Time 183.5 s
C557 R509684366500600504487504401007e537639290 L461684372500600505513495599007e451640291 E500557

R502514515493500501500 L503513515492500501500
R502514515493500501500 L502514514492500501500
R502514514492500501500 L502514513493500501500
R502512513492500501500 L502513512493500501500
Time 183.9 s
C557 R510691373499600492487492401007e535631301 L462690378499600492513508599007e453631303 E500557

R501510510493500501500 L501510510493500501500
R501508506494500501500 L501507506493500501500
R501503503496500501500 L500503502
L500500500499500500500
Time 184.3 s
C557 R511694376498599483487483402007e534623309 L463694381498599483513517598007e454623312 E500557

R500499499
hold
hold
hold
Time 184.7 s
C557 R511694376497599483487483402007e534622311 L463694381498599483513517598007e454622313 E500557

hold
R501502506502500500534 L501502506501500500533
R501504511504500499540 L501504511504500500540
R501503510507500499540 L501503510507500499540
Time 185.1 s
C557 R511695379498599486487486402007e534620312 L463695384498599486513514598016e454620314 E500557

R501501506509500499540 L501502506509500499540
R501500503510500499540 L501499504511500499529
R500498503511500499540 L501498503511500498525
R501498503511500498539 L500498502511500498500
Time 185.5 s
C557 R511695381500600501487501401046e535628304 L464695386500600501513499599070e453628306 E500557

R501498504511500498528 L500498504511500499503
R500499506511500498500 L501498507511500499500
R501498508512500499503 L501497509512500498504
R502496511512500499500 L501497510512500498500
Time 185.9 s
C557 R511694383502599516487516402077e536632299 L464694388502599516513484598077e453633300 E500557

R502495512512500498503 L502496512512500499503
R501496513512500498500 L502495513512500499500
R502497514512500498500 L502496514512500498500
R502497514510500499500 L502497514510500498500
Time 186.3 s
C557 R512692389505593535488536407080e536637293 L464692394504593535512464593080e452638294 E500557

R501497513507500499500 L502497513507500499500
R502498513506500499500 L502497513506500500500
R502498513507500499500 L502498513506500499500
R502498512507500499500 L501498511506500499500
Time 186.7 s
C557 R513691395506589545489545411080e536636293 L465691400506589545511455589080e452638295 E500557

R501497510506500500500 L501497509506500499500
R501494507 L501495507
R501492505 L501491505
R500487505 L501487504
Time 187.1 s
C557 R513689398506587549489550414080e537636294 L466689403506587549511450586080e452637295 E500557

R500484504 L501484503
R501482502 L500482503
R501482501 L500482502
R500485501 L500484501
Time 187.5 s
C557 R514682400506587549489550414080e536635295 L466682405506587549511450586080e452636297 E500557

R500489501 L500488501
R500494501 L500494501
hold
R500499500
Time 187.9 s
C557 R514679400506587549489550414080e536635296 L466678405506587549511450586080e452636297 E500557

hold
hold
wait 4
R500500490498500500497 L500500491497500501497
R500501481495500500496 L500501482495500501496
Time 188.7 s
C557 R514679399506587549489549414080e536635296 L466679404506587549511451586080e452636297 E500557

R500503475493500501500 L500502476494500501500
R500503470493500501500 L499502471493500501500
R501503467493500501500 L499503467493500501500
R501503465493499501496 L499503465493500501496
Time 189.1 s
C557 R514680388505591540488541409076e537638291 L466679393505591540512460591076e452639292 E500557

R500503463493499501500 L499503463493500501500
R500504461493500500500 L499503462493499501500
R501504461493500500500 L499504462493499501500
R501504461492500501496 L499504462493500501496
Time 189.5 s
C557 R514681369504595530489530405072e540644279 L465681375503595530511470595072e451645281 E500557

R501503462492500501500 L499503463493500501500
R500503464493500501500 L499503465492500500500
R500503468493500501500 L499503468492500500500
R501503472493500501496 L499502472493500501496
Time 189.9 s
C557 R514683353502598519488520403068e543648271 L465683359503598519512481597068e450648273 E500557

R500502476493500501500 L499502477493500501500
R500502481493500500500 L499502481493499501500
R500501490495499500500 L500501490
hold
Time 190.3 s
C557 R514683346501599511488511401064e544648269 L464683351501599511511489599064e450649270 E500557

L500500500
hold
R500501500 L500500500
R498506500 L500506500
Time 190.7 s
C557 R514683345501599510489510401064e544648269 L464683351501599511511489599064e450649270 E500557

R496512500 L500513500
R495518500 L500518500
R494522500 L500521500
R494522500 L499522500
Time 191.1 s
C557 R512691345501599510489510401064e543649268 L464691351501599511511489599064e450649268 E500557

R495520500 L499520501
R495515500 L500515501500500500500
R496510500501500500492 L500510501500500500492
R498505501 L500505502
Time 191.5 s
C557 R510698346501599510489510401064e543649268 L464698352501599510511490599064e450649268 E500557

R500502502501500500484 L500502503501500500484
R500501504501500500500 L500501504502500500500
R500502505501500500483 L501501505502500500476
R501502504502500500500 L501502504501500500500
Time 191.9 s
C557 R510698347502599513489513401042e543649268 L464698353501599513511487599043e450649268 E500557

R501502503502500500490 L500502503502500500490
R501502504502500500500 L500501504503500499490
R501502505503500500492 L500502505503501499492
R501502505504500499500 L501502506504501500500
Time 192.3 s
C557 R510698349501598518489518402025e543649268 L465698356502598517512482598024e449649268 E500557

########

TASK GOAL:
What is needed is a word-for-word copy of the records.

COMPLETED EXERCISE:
Time 183.5 s
C557 R509684366500600504487504401007e537639290 L461684372500600505513495599007e451640291 E500557

R502514515493500501500 L503513515492500501500
R502514515493500501500 L502514514492500501500
R502514514492500501500 L502514513493500501500
R502512513492500501500 L502513512493500501500
Time 183.9 s
C557 R510691373499600492487492401007e535631301 L462690378499600492513508599007e453631303 E500557

R501510510493500501500 L501510510493500501500
R501508506494500501500 L501507506493500501500
R501503503496500501500 L500503502
L500500500499500500500
Time 184.3 s
C557 R511694376498599483487483402007e534623309 L463694381498599483513517598007e454623312 E500557

R500499499
hold
hold
hold
Time 184.7 s
C557 R511694376497599483487483402007e534622311 L463694381498599483513517598007e454622313 E500557

hold
R501502506502500500534 L501502506501500500533
R501504511504500499540 L501504511504500500540
R501503510507500499540 L501503510507500499540
Time 185.1 s
C557 R511695379498599486487486402007e534620312 L463695384498599486513514598016e454620314 E500557

R501501506509500499540 L501502506509500499540
R501500503510500499540 L501499504511500499529
R500498503511500499540 L501498503511500498525
R501498503511500498539 L500498502511500498500
Time 185.5 s
C557 R511695381500600501487501401046e535628304 L464695386500600501513499599070e453628306 E500557

R501498504511500498528 L500498504511500499503
R500499506511500498500 L501498507511500499500
R501498508512500499503 L501497509512500498504
R502496511512500499500 L501497510512500498500
Time 185.9 s
C557 R511694383502599516487516402077e536632299 L464694388502599516513484598077e453633300 E500557

R502495512512500498503 L502496512512500499503
R501496513512500498500 L502495513512500499500
R502497514512500498500 L502496514512500498500
R502497514510500499500 L502497514510500498500
Time 186.3 s
C557 R512692389505593535488536407080e536637293 L464692394504593535512464593080e452638294 E500557

R501497513507500499500 L502497513507500499500
R502498513506500499500 L502497513506500500500
R502498513507500499500 L502498513506500499500
R502498512507500499500 L501498511506500499500
Time 186.7 s
C557 R513691395506589545489545411080e536636293 L465691400506589545511455589080e452638295 E500557

R501497510506500500500 L501497509506500499500
R501494507 L501495507
R501492505 L501491505
R500487505 L501487504
Time 187.1 s
C557 R513689398506587549489550414080e537636294 L466689403506587549511450586080e452637295 E500557

R500484504 L501484503
R501482502 L500482503
R501482501 L500482502
R500485501 L500484501
Time 187.5 s
C557 R514682400506587549489550414080e536635295 L466682405506587549511450586080e452636297 E500557

R500489501 L500488501
R500494501 L500494501
hold
R500499500
Time 187.9 s
C557 R514679400506587549489550414080e536635296 L466678405506587549511450586080e452636297 E500557

hold
hold
wait 4
R500500490498500500497 L500500491497500501497
R500501481495500500496 L500501482495500501496
Time 188.7 s
C557 R514679399506587549489549414080e536635296 L466679404506587549511451586080e452636297 E500557

R500503475493500501500 L500502476494500501500
R500503470493500501500 L499502471493500501500
R501503467493500501500 L499503467493500501500
R501503465493499501496 L499503465493500501496
Time 189.1 s
C557 R514680388505591540488541409076e537638291 L466679393505591540512460591076e452639292 E500557

R500503463493499501500 L499503463493500501500
R500504461493500500500 L499503462493499501500
R501504461493500500500 L499504462493499501500
R501504461492500501496 L499504462493500501496
Time 189.5 s
C557 R514681369504595530489530405072e540644279 L465681375503595530511470595072e451645281 E500557

R501503462492500501500 L499503463493500501500
R500503464493500501500 L499503465492500500500
R500503468493500501500 L499503468492500500500
R501503472493500501496 L499502472493500501496
Time 189.9 s
C557 R514683353502598519488520403068e543648271 L465683359503598519512481597068e450648273 E500557

R500502476493500501500 L499502477493500501500
R500502481493500500500 L499502481493499501500
R500501490495499500500 L500501490
hold
Time 190.3 s
C557 R514683346501599511488511401064e544648269 L464683351501599511511489599064e450649270 E500557

L500500500
hold
R500501500 L500500500
R498506500 L500506500
Time 190.7 s
C557 R514683345501599510489510401064e544648269 L464683351501599511511489599064e450649270 E500557

R496512500 L500513500
R495518500 L500518500
R494522500 L500521500
R494522500 L499522500
Time 191.1 s
C557 R512691345501599510489510401064e543649268 L464691351501599511511489599064e450649268 E500557

R495520500 L499520501
R495515500 L500515501500500500500
R496510500501500500492 L500510501500500500492
R498505501 L500505502
Time 191.5 s
C557 R510698346501599510489510401064e543649268 L464698352501599510511490599064e450649268 E500557

R500502502501500500484 L500502503501500500484
R500501504501500500500 L500501504502500500500
R500502505501500500483 L501501505502500500476
R501502504502500500500 L501502504501500500500
Time 191.9 s
C557 R510698347502599513489513401042e543649268 L464698353501599513511487599043e450649268 E500557

R501502503502500500490 L500502503502500500490
R501502504502500500500 L500501504503500499490
R501502505503500500492 L500502505503501499492
R501502505504500499500 L501502506504501500500
Time 192.3 s
C557 R510698349501598518489518402025e543649268 L465698356502598517512482598024e449649268 E500557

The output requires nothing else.